Daniel s’en est allé ! Le monde des meetings est en deuil et le Morane est orphelin ! Daniel Koblet, pilote et mécanicien suisse, était l’homme du MS 406 ou plutôt de sa version helvétique, le D 3801 le dernier au monde en état de vol, qu’il chérissait.
Daniel nous a quittés en ce mardi 14 janvier, à la suite d’une courte mais fulgurante atteinte pulmonaire qui ne lui a laissé aucune chance… il avait 60 ans. Né dans une famille d’aviateurs depuis deux générations, Daniel dès 17 ans, s’essaya au vol à voile sur l’aérodrome de Bex, initié par son grand-père qui fonda le club vélivole de Winthertür (Suisse Alémanique), non loin de Zürich. Doué aux commandes et avec un sens inné de l’aérologie, il s’inscrivit et participa rapidement aux compétitions régionales avec un certain succès. Mais pratiquer l’aviation seulement pour ses loisirs ne lui suffisait pas, il allait en faire sa vie et son métier ! Adroit et curieux des choses mécaniques, il sera mécanicien. Chez Pilatus tout d’abord, le célèbre avionneur, où il apprend le métier dans ses plus intimes retranchements. Dès qu’il pose ses outils, il s’installe au manche des avions les plus divers… Les machines anciennes le passionnent surtout, moins sophistiquées que les avions modernes, il peut y exercer ses talents de mécanicien, un métier dans lequel il excelle désormais. De là à prendre les commandes de ces appareils convalescents pour effectuer essais et réglages, il n’y a qu’un pas, que Daniel franchit le plus souvent, avec délectation…
Son pilotage s’affine dans le même temps que sa notoriété auprès des collectionneurs grandit. Il devient au fil du temps le spécialiste reconnu dans le monde de l’aviation ancienne, une réputation qui dépasse les frontières puisque Aérorétro, association Drômoise, l’emploie fréquemment lorsqu’il s’agit de travaux délicats. C’est ainsi qu’il travaille notamment à la remise en état de vol du P51 Mustang « Jumpin’Jacques », qui fit les beaux jours de l’association basée à Saint Rambert d’Albon, pendant quelques années. Tout d’abord implanté sur le terrain d’Yverdon, Daniel fonde Mobile Air Service, son propre atelier, qu’il déplace en 1986 sur l’aérodrome de Bex, tout proche de chez lui. Toutes les spécialités indispensables à la restauration de machines anciennes y sont exercées et les travaux de tôlerie, chaudronnerie, soudure menuiserie, entoilage, sellerie, électricité et hydraulique, rythment le quotidien.
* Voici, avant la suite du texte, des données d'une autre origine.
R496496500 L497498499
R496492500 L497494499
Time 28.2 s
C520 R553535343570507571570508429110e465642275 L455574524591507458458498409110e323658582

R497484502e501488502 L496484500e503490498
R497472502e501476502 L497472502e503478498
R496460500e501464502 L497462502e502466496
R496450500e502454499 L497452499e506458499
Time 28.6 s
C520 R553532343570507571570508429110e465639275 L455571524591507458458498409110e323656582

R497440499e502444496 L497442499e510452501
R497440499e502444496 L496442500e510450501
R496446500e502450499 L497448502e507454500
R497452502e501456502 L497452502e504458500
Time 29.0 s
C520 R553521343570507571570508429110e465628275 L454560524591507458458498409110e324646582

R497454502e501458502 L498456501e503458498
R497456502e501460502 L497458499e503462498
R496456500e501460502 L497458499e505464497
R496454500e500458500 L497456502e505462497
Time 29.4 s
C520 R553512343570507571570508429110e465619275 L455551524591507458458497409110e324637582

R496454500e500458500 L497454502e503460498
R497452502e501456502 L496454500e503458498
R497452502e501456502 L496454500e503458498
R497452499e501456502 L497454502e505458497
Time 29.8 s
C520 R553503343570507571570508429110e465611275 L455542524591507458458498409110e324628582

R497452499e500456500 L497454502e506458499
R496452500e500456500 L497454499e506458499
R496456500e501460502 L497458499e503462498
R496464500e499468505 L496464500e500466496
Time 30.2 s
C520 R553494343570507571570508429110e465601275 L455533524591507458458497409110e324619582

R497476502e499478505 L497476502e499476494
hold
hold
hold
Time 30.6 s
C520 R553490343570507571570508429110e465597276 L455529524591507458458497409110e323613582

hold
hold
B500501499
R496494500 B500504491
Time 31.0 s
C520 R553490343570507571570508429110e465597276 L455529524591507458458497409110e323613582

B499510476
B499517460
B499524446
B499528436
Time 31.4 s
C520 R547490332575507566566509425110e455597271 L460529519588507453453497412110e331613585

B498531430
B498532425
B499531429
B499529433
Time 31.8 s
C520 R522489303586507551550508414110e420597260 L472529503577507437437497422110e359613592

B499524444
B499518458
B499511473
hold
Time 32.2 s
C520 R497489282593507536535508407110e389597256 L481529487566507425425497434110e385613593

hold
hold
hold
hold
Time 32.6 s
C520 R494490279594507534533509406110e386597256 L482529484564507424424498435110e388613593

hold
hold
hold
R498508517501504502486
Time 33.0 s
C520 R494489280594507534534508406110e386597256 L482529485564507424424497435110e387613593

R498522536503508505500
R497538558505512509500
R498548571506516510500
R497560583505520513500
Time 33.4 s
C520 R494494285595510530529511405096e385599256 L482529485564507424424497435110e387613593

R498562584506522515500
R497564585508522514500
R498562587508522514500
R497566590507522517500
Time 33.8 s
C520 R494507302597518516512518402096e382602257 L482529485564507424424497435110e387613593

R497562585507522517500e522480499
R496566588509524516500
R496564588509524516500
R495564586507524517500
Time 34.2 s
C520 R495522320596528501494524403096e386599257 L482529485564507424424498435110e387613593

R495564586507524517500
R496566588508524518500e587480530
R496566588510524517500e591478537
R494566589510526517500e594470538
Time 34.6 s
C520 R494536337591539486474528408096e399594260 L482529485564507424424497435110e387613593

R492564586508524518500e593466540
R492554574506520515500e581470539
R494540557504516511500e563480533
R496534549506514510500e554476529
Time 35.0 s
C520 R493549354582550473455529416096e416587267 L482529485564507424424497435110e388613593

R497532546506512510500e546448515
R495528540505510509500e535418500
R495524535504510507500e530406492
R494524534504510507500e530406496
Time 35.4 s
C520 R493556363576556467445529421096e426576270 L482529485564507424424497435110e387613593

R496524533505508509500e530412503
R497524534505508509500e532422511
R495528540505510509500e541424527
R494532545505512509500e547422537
Si ce quotidien justement lui permet de « faire bouillir la marmite », c’est à l’aventure débutée, il y a maintenant 20 ans avec la remise en vol du dernier Morane 406 que son nom sera définitivement associé. Reconstruit à grands frais et plus de 10 000 heures de travail par un passionné, à partir de 3 cellules différentes et autres morceaux de Morane 406 (en réalité des D-3800 et D3801 construits sous licence en Suisse par l’usine EKW en 1942), cette épopée pourtant menée par des orfèvres, ne pourra aboutir faute de moyens et l’avion inexploitable en l’état. Il sera vendu à un médecin pilote originaire de Lausanne qui compte bien venir à bout de ce challenge en créant l’Association Charlie Fox, destinée à terminer l’ouvrage et refaire voler la machine. Daniel sera l’homme de la situation et sur la table d’opération de Mobile Air Service, il ressuscitera ce dernier représentant de l’avion emblématique de la Bataille de France…
Ainsi depuis le tout début des années 2000, alors que nous entrions dans le second millénaire, un appareil mythique du siècle précédent ; le MS 406/D-3801 HB – RCF , tout d’abord décoré aux couleurs d’un avion d’un escadron français et piloté de main de maître et tout en douceur, dans l’intime et plus profond respect de la mécanique, par celui qui lui a redonné vie, fait le bonheur des organisateurs de meetings en Europe.
Mais Daniel n’était pas qu’un excellent pilote et un mécanicien de génie, il était homme de convictions, de savoir et de valeurs, peu avare de transmission de sa culture aéronautique et de sa pratique du pilotage. Expert auprès de l’Office Fédéral de l’Aviation Civile Suisse (équivalent de la DGAC Française), il était régulièrement consulté pour des dossiers techniques.
Discret et parfois bourru dans l’approche de son prochain, volontiers goguenard aussi envers ceux qui ont pour pratique « d’étaler leur science » dans le but d’exister, il était aussi celui pour qui le culte de l’amitié n’était pas un vain mot. Tous les amis qui l’ont accompagné lors de la cérémonie d’adieu, le vendredi 17 janvier dernier, le lui rendaient bien.